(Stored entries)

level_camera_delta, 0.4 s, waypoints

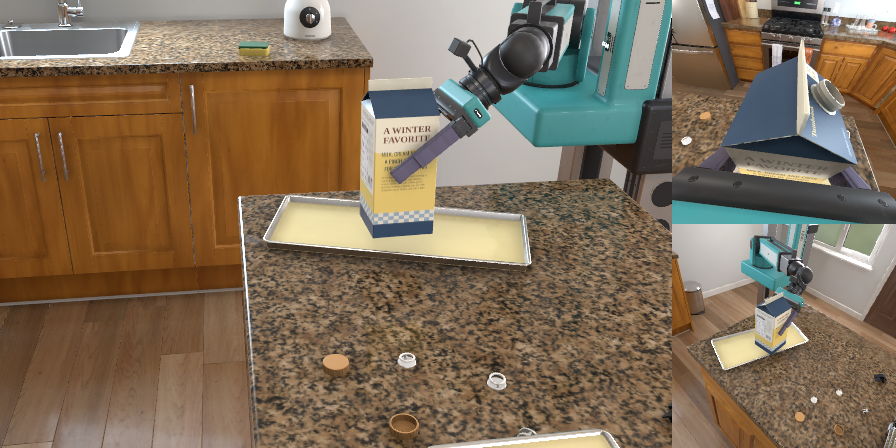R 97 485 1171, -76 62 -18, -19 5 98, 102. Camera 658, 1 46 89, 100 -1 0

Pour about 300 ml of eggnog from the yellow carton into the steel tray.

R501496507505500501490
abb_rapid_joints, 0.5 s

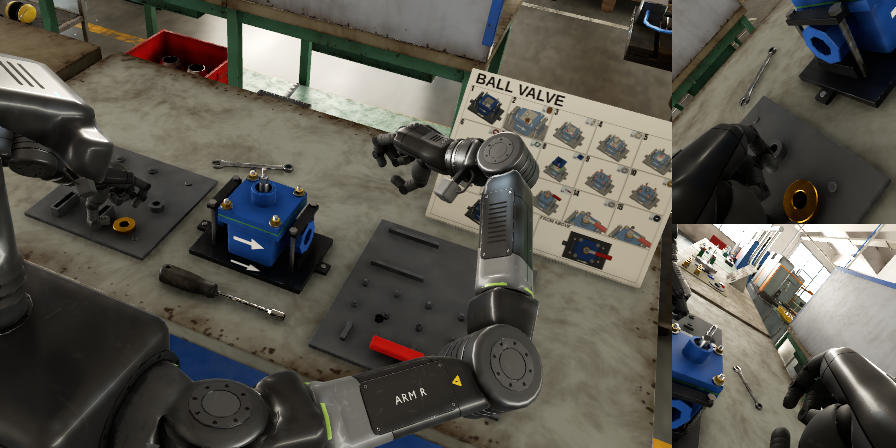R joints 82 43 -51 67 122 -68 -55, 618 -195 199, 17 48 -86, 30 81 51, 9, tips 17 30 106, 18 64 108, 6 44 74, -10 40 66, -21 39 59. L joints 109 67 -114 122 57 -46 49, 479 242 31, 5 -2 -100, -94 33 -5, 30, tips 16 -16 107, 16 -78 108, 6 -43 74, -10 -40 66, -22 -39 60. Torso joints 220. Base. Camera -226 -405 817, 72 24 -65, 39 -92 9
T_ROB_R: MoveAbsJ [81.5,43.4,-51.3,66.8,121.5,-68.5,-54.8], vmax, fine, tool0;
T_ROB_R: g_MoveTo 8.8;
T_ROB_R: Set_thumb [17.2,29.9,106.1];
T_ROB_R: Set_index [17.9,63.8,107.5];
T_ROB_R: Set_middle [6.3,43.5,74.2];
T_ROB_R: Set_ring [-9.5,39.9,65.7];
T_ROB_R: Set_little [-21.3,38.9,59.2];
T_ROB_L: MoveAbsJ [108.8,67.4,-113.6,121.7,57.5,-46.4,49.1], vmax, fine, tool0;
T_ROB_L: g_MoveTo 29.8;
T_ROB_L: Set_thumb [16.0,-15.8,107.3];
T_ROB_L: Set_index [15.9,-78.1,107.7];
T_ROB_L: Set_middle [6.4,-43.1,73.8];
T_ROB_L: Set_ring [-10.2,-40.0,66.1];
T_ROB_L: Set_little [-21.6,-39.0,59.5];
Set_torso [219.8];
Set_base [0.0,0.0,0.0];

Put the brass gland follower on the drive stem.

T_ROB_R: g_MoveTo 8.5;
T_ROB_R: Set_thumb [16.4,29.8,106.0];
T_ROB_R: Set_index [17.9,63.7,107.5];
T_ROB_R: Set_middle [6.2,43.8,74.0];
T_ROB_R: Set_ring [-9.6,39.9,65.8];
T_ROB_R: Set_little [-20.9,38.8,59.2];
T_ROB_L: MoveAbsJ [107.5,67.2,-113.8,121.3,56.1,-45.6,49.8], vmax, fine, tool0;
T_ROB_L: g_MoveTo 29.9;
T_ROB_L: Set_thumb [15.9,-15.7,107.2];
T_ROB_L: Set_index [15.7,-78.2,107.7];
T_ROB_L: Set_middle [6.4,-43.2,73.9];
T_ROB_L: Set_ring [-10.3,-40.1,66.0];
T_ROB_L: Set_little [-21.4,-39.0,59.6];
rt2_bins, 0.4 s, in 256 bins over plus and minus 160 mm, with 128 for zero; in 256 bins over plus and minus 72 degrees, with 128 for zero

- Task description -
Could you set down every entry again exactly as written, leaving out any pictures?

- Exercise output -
level_camera_delta, 0.4 s, waypoints

R 97 485 1171, -76 62 -18, -19 5 98, 102. Camera 658, 1 46 89, 100 -1 0

Pour about 300 ml of eggnog from the yellow carton into the steel tray.

R501496507505500501490
abb_rapid_joints, 0.5 s

R joints 82 43 -51 67 122 -68 -55, 618 -195 199, 17 48 -86, 30 81 51, 9, tips 17 30 106, 18 64 108, 6 44 74, -10 40 66, -21 39 59. L joints 109 67 -114 122 57 -46 49, 479 242 31, 5 -2 -100, -94 33 -5, 30, tips 16 -16 107, 16 -78 108, 6 -43 74, -10 -40 66, -22 -39 60. Torso joints 220. Base. Camera -226 -405 817, 72 24 -65, 39 -92 9
T_ROB_R: MoveAbsJ [81.5,43.4,-51.3,66.8,121.5,-68.5,-54.8], vmax, fine, tool0;
T_ROB_R: g_MoveTo 8.8;
T_ROB_R: Set_thumb [17.2,29.9,106.1];
T_ROB_R: Set_index [17.9,63.8,107.5];
T_ROB_R: Set_middle [6.3,43.5,74.2];
T_ROB_R: Set_ring [-9.5,39.9,65.7];
T_ROB_R: Set_little [-21.3,38.9,59.2];
T_ROB_L: MoveAbsJ [108.8,67.4,-113.6,121.7,57.5,-46.4,49.1], vmax, fine, tool0;
T_ROB_L: g_MoveTo 29.8;
T_ROB_L: Set_thumb [16.0,-15.8,107.3];
T_ROB_L: Set_index [15.9,-78.1,107.7];
T_ROB_L: Set_middle [6.4,-43.1,73.8];
T_ROB_L: Set_ring [-10.2,-40.0,66.1];
T_ROB_L: Set_little [-21.6,-39.0,59.5];
Set_torso [219.8];
Set_base [0.0,0.0,0.0];

Put the brass gland follower on the drive stem.

T_ROB_R: g_MoveTo 8.5;
T_ROB_R: Set_thumb [16.4,29.8,106.0];
T_ROB_R: Set_index [17.9,63.7,107.5];
T_ROB_R: Set_middle [6.2,43.8,74.0];
T_ROB_R: Set_ring [-9.6,39.9,65.8];
T_ROB_R: Set_little [-20.9,38.8,59.2];
T_ROB_L: MoveAbsJ [107.5,67.2,-113.8,121.3,56.1,-45.6,49.8], vmax, fine, tool0;
T_ROB_L: g_MoveTo 29.9;
T_ROB_L: Set_thumb [15.9,-15.7,107.2];
T_ROB_L: Set_index [15.7,-78.2,107.7];
T_ROB_L: Set_middle [6.4,-43.2,73.9];
T_ROB_L: Set_ring [-10.3,-40.1,66.0];
T_ROB_L: Set_little [-21.4,-39.0,59.6];
rt2_bins, 0.4 s, in 256 bins over plus and minus 160 mm, with 128 for zero; in 256 bins over plus and minus 72 degrees, with 128 for zero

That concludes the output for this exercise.